The EMPNO is generated as an IDENTITY column.

Unicode Support in DB2

Unicode support is another very important enhancement. Support for Unicode will help with support across multinational boundaries. It is an encoding scheme that allows for the representation of codepoints and characters of several different geographies and languages. Unicode character-encoding standard is a fixed-length, character-encoding scheme that includes characters from most of the world's languages. Unicode characters are usually shown as U+xxxx where xxxx is the hexadecimal code of the character. Each character is 16 bits wide, allowing for support of 65,000 characters. The normal support that will probably be provided is the UCS-2/UTF-8 standard. With UCS-2 or Unicode encoding, ASCII and control characters are also 2 bytes long, and the lead byte is zero. Since extraneous NULLs may appear anywhere in the string, this could be a problem for ASCII. UTF-8 is a transformation algorithm that is used to avoid the problem for programs that rely on ASCII code. UTF-8 transforms fixed-length UCS characters into variable-length byte strings. ASCII characters are represented by single-byte codes, but non-ASCII characters are 2 or 2 bytes long. UTF-8 transforms UCS-2 characters to a multibyte codeset.

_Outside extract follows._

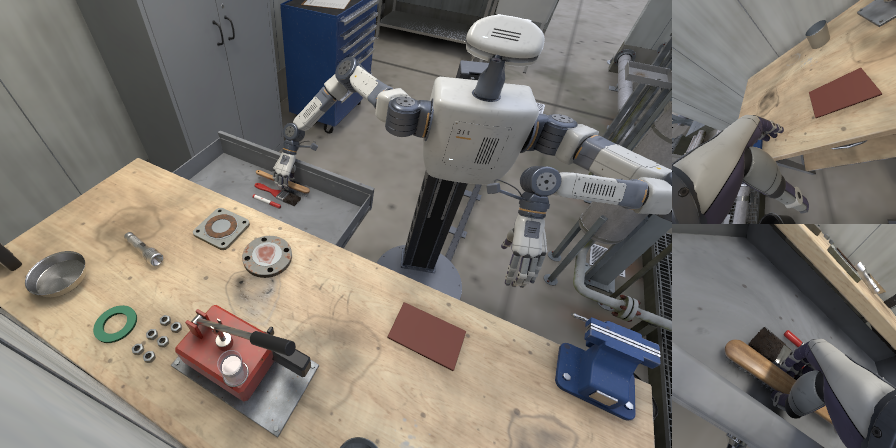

The UCS-2 code page is being registered as code page 1200. When new characters are added to a code page, the code page number does not change. Code page 1200 always refers to the current version of Unicode/UCS-2 and has been used for UCS-2 support in DB2 UDB on many of the other platforms. UTF-8 has been registered as CCSID 1208 (Code Page 1208) and is used as the multibyte code page number for DB2's UCS-2/UTF-8 support.

DB2 UDB supports UCS-2 as a new multibyte code page. CHAR, VARCHAR, LONG VARCHAR, and CLOB data are stored in UTF-8, and GRAPHIC, VARGRAPHIC, LONG VARGRAPHIC, and DBCLOB data are stored in UCS-2.

Databases are created in the code page of the application creating them as a default. Alternatively, "UTF-8" can be specified as the CODESET name with any valid two-letter TERRITORY code.

 CREATE DATABASE dbname USING CODESET UTF-8 TERRITORY US

A UCS-2 database allows connection from every single-byte and multibyte code page supported. Code page character conversions between client's code page and UTF-8 are automatically performed by DB2. Data in graphic string types is always in UCS-2 and does not go through code page conversions. While some client workstations have a limited subset of UCS-2 characters, the database allows the entire repertoire of UCS-2 characters.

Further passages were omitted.